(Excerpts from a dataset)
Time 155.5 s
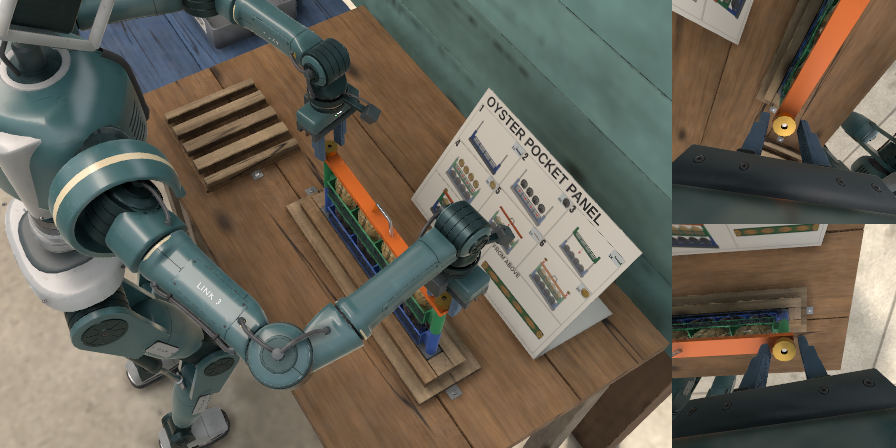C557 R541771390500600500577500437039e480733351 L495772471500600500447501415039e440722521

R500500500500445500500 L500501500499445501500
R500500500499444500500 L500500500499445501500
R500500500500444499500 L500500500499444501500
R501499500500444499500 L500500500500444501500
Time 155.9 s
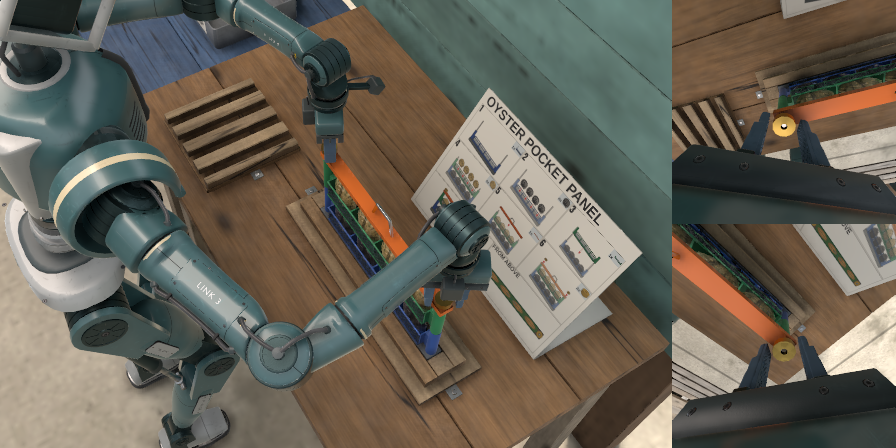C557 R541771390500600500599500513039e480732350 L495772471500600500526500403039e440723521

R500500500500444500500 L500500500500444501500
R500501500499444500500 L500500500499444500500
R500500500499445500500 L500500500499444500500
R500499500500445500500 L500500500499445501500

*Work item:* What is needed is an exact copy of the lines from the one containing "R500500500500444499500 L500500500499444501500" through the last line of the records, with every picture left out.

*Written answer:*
R500500500500444499500 L500500500499444501500
R501499500500444499500 L500500500500444501500
Time 155.9 s
C557 R541771390500600500599500513039e480732350 L495772471500600500526500403039e440723521

R500500500500444500500 L500500500500444501500
R500501500499444500500 L500500500499444500500
R500500500499445500500 L500500500499444500500
R500499500500445500500 L500500500499445501500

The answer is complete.